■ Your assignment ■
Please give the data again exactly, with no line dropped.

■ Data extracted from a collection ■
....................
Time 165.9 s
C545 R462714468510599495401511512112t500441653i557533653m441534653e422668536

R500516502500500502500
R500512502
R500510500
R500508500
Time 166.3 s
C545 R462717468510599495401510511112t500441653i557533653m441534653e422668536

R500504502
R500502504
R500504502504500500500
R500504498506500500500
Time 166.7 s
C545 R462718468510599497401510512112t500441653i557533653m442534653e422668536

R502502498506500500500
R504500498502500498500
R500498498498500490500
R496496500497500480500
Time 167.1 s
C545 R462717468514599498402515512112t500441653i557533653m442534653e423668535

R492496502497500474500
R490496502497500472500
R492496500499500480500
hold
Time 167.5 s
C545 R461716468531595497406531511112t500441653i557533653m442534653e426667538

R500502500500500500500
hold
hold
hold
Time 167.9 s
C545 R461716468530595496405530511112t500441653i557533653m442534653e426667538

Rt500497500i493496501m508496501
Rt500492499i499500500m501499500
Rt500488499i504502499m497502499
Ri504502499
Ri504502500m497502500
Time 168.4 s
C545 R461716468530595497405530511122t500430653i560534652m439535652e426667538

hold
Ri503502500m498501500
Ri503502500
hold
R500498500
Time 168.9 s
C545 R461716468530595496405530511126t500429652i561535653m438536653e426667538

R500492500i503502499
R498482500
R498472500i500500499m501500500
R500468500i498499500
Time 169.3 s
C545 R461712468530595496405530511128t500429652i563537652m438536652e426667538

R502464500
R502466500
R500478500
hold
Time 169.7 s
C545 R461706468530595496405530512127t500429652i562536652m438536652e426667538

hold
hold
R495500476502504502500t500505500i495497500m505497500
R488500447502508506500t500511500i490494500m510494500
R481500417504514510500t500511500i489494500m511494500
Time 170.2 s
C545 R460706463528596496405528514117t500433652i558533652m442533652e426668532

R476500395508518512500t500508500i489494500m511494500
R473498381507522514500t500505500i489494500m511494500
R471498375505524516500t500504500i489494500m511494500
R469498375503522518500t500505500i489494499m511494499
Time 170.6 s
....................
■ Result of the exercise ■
Time 165.9 s
C545 R462714468510599495401511512112t500441653i557533653m441534653e422668536

R500516502500500502500
R500512502
R500510500
R500508500
Time 166.3 s
C545 R462717468510599495401510511112t500441653i557533653m441534653e422668536

R500504502
R500502504
R500504502504500500500
R500504498506500500500
Time 166.7 s
C545 R462718468510599497401510512112t500441653i557533653m442534653e422668536

R502502498506500500500
R504500498502500498500
R500498498498500490500
R496496500497500480500
Time 167.1 s
C545 R462717468514599498402515512112t500441653i557533653m442534653e423668535

R492496502497500474500
R490496502497500472500
R492496500499500480500
hold
Time 167.5 s
C545 R461716468531595497406531511112t500441653i557533653m442534653e426667538

R500502500500500500500
hold
hold
hold
Time 167.9 s
C545 R461716468530595496405530511112t500441653i557533653m442534653e426667538

Rt500497500i493496501m508496501
Rt500492499i499500500m501499500
Rt500488499i504502499m497502499
Ri504502499
Ri504502500m497502500
Time 168.4 s
C545 R461716468530595497405530511122t500430653i560534652m439535652e426667538

hold
Ri503502500m498501500
Ri503502500
hold
R500498500
Time 168.9 s
C545 R461716468530595496405530511126t500429652i561535653m438536653e426667538

R500492500i503502499
R498482500
R498472500i500500499m501500500
R500468500i498499500
Time 169.3 s
C545 R461712468530595496405530511128t500429652i563537652m438536652e426667538

R502464500
R502466500
R500478500
hold
Time 169.7 s
C545 R461706468530595496405530512127t500429652i562536652m438536652e426667538

hold
hold
R495500476502504502500t500505500i495497500m505497500
R488500447502508506500t500511500i490494500m510494500
R481500417504514510500t500511500i489494500m511494500
Time 170.2 s
C545 R460706463528596496405528514117t500433652i558533652m442533652e426668532

R476500395508518512500t500508500i489494500m511494500
R473498381507522514500t500505500i489494500m511494500
R471498375505524516500t500504500i489494500m511494500
R469498375503522518500t500505500i489494499m511494499
Time 170.6 s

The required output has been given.